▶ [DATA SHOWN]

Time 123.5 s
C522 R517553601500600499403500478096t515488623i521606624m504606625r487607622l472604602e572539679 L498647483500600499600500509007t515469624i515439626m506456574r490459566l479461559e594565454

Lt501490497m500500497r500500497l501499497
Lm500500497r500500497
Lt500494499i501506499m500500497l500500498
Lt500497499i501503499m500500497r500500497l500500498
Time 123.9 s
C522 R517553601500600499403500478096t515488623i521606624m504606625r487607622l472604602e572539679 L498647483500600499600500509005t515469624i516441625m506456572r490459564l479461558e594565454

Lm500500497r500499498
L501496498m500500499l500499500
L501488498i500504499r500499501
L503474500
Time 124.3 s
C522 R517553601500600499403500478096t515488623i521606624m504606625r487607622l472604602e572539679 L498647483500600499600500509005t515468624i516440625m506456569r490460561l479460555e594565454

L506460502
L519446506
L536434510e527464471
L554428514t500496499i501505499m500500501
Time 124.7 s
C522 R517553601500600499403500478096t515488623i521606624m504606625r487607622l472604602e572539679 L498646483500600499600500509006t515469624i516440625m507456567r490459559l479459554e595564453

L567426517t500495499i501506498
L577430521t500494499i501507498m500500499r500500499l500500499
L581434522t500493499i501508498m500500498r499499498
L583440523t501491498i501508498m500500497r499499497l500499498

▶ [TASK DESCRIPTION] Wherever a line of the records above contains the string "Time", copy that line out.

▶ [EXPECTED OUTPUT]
Time 123.5 s
Time 123.9 s
Time 124.3 s
Time 124.7 s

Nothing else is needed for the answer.